The Paper Swan

I didn’t realize I was pregnant until I went for a follow-up appointment for my shoulder, and the doctor asked me the date of my last period. I had thought it was stress-related, or perhaps my cycle was off because I had missed a few weeks of my birth control pills, but the blood test confirmed it. It had been a bittersweet revelation, given that the baby’s father and grandfather, Damian and Warren, were embroiled in a ceaseless battle that was being played out in the courts.

 

Everywhere I went, photographers flashed their cameras in my face. How would they twist the story if they knew I was having Damian’s child? If they knew I was in love with my kidnapper? What would my father say? He was convinced I was going through some kind of mental and emotional breakdown. Would he try to coerce me into having an abortion? Failing that, could he have a psychiatrist declare me incompetent? Force me to give up the baby? How would Damian react to the news? He was going to prison. For how long, I didn’t know, but I knew that it would only make it harder.

 

I kept the pregnancy to myself, and as difficult as it was, the thought of a new life emerging out of all the chaos was like a beacon of light that got me through the darkness. I sat through long sessions with Nick and my father, hugging my little secret, while they discussed the charges and legal strategies. I wanted the case wrapped up before I started showing so I went through the motions. Yes to this, no to this, yes to this. I sat through Damian’s sentence hearing, four months pregnant, knowing that I had a piece of him, and no matter how wrong or warped or crazy everyone else would think it was, it felt right.

 

When my father realized I was pregnant, he could not hide his disappointment.

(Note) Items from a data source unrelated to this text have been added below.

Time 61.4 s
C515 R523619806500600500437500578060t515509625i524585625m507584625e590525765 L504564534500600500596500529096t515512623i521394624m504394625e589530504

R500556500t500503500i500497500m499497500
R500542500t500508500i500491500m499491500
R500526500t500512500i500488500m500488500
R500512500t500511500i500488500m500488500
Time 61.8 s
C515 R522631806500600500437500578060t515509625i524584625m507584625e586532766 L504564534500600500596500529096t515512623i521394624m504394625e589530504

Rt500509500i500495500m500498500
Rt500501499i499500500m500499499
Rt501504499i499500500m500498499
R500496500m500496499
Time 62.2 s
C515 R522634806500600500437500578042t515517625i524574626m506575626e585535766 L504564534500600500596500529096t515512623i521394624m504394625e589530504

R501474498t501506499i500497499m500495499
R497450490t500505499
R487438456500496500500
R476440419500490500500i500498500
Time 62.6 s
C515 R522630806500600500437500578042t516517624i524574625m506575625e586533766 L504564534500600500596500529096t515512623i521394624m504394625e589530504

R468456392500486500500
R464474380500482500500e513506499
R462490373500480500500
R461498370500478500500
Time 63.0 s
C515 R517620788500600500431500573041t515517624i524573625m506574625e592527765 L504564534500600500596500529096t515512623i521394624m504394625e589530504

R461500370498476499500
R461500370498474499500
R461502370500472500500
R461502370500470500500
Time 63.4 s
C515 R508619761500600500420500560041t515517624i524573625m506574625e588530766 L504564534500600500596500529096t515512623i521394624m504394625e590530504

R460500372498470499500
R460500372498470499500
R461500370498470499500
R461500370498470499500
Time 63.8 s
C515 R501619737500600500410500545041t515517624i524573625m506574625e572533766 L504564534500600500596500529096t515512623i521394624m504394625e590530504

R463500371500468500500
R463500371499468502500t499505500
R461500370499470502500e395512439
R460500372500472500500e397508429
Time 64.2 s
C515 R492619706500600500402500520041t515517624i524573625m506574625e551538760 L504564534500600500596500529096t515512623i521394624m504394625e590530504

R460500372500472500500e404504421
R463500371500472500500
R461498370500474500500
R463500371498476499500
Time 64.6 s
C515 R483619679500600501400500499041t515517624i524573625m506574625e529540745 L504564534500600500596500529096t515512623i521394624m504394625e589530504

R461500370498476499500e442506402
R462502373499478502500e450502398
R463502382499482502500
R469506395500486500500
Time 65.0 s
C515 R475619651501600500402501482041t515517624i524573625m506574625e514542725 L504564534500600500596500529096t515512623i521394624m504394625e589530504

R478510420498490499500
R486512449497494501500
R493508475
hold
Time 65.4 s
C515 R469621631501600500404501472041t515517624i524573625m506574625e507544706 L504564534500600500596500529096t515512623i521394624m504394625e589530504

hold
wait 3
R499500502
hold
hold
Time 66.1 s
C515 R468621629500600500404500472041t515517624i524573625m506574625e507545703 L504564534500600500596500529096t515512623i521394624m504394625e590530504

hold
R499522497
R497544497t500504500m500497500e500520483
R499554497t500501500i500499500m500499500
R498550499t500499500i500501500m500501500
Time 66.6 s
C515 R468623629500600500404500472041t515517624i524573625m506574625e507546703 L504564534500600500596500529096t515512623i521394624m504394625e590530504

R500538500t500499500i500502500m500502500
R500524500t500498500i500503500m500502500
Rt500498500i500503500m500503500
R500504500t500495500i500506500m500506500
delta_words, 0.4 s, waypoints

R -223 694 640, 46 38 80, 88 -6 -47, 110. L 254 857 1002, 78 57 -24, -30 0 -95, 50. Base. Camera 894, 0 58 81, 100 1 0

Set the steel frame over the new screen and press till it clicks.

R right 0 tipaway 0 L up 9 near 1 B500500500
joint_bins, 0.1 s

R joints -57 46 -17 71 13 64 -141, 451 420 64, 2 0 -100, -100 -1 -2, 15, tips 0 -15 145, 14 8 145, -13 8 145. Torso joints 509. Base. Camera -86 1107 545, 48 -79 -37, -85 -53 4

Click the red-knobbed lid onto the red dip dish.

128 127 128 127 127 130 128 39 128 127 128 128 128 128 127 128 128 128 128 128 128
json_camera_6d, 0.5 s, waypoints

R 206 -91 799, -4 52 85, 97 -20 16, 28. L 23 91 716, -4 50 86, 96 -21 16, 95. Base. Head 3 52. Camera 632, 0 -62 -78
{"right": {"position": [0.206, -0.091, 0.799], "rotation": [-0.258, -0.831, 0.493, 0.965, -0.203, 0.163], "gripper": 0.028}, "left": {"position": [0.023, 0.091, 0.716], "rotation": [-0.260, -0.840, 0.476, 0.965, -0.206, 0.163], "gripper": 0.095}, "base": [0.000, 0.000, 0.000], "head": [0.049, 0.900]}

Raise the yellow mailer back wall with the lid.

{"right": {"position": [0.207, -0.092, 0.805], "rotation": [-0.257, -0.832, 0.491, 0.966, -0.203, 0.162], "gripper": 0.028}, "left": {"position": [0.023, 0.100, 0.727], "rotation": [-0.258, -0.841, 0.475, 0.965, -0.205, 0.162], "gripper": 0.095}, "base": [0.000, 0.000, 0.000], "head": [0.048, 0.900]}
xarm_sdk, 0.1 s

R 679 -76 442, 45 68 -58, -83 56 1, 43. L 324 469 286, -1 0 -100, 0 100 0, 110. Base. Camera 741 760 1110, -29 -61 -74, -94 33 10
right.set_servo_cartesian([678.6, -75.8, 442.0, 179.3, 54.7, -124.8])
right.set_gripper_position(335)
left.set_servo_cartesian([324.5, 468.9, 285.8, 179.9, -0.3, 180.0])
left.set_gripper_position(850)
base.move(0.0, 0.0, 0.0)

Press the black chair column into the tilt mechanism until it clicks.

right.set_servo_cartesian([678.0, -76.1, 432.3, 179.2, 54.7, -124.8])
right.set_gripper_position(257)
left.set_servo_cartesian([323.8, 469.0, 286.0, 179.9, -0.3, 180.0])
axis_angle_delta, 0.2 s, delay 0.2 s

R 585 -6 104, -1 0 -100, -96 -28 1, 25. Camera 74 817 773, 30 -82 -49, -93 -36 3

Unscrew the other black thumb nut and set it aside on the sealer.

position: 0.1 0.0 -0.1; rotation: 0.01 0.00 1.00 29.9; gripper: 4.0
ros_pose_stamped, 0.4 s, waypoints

He was convinced Damian had used me to get back at him, that getting me pregnant had been a part of his plan, his ultimate revenge against my father. How deluded we become when we start believing that everything in the world is about us. How hard we work to make things fit into our made-up theories. How blindly we follow our worked-up emotions, the good, the bad and the ugly. My father would believe what he wanted. Damian would believe what he wanted. I could either let myself be ripped in half between them, or accept that I would never be able to change their way of looking at things.

 

At times, I questioned my own sanity. Was I wrong? Had I been naive and trusting? Had Damian played me all along? He couldn’t bring himself to kill me, so had he done the next best thing? Drive a wedge between my father and the one person that meant the most to him? Me. Had he really planned to send me back, carrying his child, so my father would have to live with it the rest of his life?

 

Used, my father said.

 

I thought of what Damian and I had shared, the way he looked at me, the way he touched me, and I thought no. An absolute, soul-rooted, emphatic no. I couldn’t think of anything more beautiful, more life affirming than Damian’s lips on mine—his body, my body, melded into one. And now I had a part of him, a part of MaMaLu, to look after, and that’s exactly what I did. Damian had hurt me, my father had hurt me, but I loved them both. No doubt, they felt I had let them down too, but I didn’t want to stay lodged between them, not when I had a new life to think about.

 

When someone started undercutting Sedgewick stock by selling significant shares at a lower cost and devaluing the company, I suspected Damian was behind it. Investors panicked and started offloading their stock, alarmed by plummeting figures. It didn’t take long for my father to trace it back to Damian, but Rafael had done such a good job of covering up the paper trail that there was no substantial evidence against Damian.

 

At the time, I didn’t know that Damian was reacting to something my father had done. My father had accepted that I was going to have Damian’s child, but he was never going to accept Damian in my life, child or no child, so he’d sent him a message in prison, a message that had provoked Damian into replying with one of his own. Theirs was a feud that put one man behind bars and another in his grave.

 

Sierra was a few months old when my father passed away.

 

“She has your mother’s eyes,” he said to me one morning. He’d been uneasy around Sierra for the first few weeks, but that day he bent over her crib and looked at her for the first time. “Yes. Adriana’s big, brown eyes.”